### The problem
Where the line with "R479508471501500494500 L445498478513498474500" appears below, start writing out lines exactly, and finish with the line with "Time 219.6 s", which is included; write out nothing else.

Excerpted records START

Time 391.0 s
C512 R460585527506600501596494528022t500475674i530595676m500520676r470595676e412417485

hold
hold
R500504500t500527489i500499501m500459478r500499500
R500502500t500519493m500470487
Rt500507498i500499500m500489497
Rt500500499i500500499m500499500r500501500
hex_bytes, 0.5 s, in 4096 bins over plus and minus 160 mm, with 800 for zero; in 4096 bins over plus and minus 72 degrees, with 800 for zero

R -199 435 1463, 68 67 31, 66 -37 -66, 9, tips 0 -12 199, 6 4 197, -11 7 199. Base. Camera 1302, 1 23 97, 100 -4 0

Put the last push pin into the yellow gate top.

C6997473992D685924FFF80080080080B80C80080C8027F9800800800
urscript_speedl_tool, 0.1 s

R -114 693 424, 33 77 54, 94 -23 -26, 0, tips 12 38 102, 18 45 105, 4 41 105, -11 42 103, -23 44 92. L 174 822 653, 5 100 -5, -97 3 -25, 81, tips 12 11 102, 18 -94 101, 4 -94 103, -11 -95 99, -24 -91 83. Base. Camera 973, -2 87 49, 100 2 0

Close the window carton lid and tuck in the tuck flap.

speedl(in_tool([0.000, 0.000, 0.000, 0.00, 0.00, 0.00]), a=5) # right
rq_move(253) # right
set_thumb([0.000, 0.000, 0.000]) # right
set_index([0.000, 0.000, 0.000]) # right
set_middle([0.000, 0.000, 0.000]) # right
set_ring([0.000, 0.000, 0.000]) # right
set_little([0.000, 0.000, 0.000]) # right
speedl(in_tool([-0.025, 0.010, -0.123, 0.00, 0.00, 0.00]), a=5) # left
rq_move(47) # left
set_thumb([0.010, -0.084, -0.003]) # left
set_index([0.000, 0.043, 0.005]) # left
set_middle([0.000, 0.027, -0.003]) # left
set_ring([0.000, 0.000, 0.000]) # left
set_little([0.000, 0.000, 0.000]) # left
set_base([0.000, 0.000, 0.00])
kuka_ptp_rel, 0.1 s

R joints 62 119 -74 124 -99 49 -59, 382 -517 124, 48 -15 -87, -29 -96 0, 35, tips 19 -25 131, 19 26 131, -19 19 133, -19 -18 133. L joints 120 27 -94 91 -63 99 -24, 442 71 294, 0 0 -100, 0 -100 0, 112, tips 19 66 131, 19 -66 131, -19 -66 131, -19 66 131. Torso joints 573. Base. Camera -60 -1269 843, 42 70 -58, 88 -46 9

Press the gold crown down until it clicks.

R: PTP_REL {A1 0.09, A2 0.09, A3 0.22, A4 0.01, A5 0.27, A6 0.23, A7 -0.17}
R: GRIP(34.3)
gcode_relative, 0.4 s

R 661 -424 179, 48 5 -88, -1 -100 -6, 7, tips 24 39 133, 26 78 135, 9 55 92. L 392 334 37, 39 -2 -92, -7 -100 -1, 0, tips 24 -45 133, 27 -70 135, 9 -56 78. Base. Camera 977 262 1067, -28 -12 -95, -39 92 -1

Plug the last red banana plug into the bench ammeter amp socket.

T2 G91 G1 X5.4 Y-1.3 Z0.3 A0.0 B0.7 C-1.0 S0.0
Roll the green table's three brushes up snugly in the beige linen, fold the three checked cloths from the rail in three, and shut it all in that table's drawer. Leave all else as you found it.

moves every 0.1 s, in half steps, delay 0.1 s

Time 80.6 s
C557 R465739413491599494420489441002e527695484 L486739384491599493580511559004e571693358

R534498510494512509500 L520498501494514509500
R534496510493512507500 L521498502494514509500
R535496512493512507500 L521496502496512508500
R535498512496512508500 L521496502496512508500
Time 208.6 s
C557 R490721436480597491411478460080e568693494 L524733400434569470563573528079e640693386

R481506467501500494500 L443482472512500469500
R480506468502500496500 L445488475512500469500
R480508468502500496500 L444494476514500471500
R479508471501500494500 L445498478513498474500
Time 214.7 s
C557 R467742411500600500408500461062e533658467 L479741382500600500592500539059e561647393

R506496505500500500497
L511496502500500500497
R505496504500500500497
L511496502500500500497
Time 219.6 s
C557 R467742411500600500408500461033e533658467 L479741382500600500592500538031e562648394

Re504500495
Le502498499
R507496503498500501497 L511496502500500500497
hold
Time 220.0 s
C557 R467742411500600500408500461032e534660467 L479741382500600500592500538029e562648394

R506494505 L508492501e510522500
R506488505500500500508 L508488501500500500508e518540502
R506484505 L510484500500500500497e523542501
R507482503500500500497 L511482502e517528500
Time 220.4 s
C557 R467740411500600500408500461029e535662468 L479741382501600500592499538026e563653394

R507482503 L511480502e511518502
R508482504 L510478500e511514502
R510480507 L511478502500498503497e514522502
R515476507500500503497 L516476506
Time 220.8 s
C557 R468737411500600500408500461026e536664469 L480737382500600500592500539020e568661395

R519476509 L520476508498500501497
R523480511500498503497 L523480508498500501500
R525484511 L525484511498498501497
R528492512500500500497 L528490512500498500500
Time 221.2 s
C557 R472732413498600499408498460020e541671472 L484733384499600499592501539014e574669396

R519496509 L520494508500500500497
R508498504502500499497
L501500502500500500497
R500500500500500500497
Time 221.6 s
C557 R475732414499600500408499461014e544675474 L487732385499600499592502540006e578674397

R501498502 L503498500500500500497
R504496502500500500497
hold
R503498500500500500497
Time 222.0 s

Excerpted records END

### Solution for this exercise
R479508471501500494500 L445498478513498474500
Time 214.7 s
C557 R467742411500600500408500461062e533658467 L479741382500600500592500539059e561647393

R506496505500500500497
L511496502500500500497
R505496504500500500497
L511496502500500500497
Time 219.6 s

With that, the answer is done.